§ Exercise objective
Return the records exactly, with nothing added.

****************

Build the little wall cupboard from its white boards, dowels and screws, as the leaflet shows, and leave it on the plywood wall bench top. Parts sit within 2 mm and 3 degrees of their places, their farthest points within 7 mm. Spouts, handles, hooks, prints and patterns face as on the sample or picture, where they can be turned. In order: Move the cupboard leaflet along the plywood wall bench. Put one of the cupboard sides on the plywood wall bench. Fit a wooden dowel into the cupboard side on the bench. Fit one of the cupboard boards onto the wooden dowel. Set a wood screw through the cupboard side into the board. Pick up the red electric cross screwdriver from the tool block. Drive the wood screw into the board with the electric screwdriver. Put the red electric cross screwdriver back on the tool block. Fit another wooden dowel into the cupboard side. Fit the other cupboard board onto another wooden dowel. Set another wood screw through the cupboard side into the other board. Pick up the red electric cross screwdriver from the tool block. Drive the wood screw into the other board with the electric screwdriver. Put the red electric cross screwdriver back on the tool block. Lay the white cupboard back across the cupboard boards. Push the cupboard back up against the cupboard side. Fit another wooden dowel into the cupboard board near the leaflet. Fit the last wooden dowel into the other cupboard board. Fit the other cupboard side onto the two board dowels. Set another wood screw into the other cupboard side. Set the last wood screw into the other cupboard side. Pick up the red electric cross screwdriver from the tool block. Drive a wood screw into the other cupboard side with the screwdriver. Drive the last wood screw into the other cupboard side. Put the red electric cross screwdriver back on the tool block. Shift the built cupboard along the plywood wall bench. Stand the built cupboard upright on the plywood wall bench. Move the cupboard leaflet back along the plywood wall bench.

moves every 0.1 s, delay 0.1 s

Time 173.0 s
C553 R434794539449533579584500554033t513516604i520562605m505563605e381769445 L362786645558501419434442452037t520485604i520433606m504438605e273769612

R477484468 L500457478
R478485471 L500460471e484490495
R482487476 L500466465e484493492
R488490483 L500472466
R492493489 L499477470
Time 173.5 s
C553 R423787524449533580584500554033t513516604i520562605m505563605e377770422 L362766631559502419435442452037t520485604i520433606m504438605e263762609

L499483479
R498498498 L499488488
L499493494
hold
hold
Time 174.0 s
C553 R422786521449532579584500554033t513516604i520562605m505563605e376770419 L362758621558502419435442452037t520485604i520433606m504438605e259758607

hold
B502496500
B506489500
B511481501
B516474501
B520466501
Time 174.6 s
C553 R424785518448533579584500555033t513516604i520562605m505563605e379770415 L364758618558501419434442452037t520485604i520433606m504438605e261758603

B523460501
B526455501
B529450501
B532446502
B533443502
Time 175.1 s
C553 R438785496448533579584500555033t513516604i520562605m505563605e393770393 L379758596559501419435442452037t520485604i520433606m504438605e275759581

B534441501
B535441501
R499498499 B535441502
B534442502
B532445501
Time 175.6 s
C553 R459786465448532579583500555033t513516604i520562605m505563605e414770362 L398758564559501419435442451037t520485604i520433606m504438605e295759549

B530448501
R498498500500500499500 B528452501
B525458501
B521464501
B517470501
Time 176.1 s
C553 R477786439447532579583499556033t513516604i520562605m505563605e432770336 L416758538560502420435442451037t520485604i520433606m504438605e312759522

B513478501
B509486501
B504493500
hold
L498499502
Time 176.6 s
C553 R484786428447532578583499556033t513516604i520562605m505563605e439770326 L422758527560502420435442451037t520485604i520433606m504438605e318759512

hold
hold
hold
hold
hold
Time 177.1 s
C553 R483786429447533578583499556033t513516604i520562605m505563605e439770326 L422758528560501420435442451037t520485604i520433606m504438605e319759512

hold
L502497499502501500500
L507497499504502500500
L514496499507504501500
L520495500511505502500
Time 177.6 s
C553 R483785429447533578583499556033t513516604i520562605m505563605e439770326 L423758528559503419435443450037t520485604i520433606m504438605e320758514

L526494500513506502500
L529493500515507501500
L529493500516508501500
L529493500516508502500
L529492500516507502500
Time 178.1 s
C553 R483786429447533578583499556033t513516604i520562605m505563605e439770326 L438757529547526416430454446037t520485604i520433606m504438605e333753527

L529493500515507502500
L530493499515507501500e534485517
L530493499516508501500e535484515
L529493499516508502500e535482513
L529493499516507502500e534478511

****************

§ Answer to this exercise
Build the little wall cupboard from its white boards, dowels and screws, as the leaflet shows, and leave it on the plywood wall bench top. Parts sit within 2 mm and 3 degrees of their places, their farthest points within 7 mm. Spouts, handles, hooks, prints and patterns face as on the sample or picture, where they can be turned. In order: Move the cupboard leaflet along the plywood wall bench. Put one of the cupboard sides on the plywood wall bench. Fit a wooden dowel into the cupboard side on the bench. Fit one of the cupboard boards onto the wooden dowel. Set a wood screw through the cupboard side into the board. Pick up the red electric cross screwdriver from the tool block. Drive the wood screw into the board with the electric screwdriver. Put the red electric cross screwdriver back on the tool block. Fit another wooden dowel into the cupboard side. Fit the other cupboard board onto another wooden dowel. Set another wood screw through the cupboard side into the other board. Pick up the red electric cross screwdriver from the tool block. Drive the wood screw into the other board with the electric screwdriver. Put the red electric cross screwdriver back on the tool block. Lay the white cupboard back across the cupboard boards. Push the cupboard back up against the cupboard side. Fit another wooden dowel into the cupboard board near the leaflet. Fit the last wooden dowel into the other cupboard board. Fit the other cupboard side onto the two board dowels. Set another wood screw into the other cupboard side. Set the last wood screw into the other cupboard side. Pick up the red electric cross screwdriver from the tool block. Drive a wood screw into the other cupboard side with the screwdriver. Drive the last wood screw into the other cupboard side. Put the red electric cross screwdriver back on the tool block. Shift the built cupboard along the plywood wall bench. Stand the built cupboard upright on the plywood wall bench. Move the cupboard leaflet back along the plywood wall bench.

moves every 0.1 s, delay 0.1 s

Time 173.0 s
C553 R434794539449533579584500554033t513516604i520562605m505563605e381769445 L362786645558501419434442452037t520485604i520433606m504438605e273769612

R477484468 L500457478
R478485471 L500460471e484490495
R482487476 L500466465e484493492
R488490483 L500472466
R492493489 L499477470
Time 173.5 s
C553 R423787524449533580584500554033t513516604i520562605m505563605e377770422 L362766631559502419435442452037t520485604i520433606m504438605e263762609

L499483479
R498498498 L499488488
L499493494
hold
hold
Time 174.0 s
C553 R422786521449532579584500554033t513516604i520562605m505563605e376770419 L362758621558502419435442452037t520485604i520433606m504438605e259758607

hold
B502496500
B506489500
B511481501
B516474501
B520466501
Time 174.6 s
C553 R424785518448533579584500555033t513516604i520562605m505563605e379770415 L364758618558501419434442452037t520485604i520433606m504438605e261758603

B523460501
B526455501
B529450501
B532446502
B533443502
Time 175.1 s
C553 R438785496448533579584500555033t513516604i520562605m505563605e393770393 L379758596559501419435442452037t520485604i520433606m504438605e275759581

B534441501
B535441501
R499498499 B535441502
B534442502
B532445501
Time 175.6 s
C553 R459786465448532579583500555033t513516604i520562605m505563605e414770362 L398758564559501419435442451037t520485604i520433606m504438605e295759549

B530448501
R498498500500500499500 B528452501
B525458501
B521464501
B517470501
Time 176.1 s
C553 R477786439447532579583499556033t513516604i520562605m505563605e432770336 L416758538560502420435442451037t520485604i520433606m504438605e312759522

B513478501
B509486501
B504493500
hold
L498499502
Time 176.6 s
C553 R484786428447532578583499556033t513516604i520562605m505563605e439770326 L422758527560502420435442451037t520485604i520433606m504438605e318759512

hold
hold
hold
hold
hold
Time 177.1 s
C553 R483786429447533578583499556033t513516604i520562605m505563605e439770326 L422758528560501420435442451037t520485604i520433606m504438605e319759512

hold
L502497499502501500500
L507497499504502500500
L514496499507504501500
L520495500511505502500
Time 177.6 s
C553 R483785429447533578583499556033t513516604i520562605m505563605e439770326 L423758528559503419435443450037t520485604i520433606m504438605e320758514

L526494500513506502500
L529493500515507501500
L529493500516508501500
L529493500516508502500
L529492500516507502500
Time 178.1 s
C553 R483786429447533578583499556033t513516604i520562605m505563605e439770326 L438757529547526416430454446037t520485604i520433606m504438605e333753527

L529493500515507502500
L530493499515507501500e534485517
L530493499516508501500e535484515
L529493499516508502500e535482513
L529493499516507502500e534478511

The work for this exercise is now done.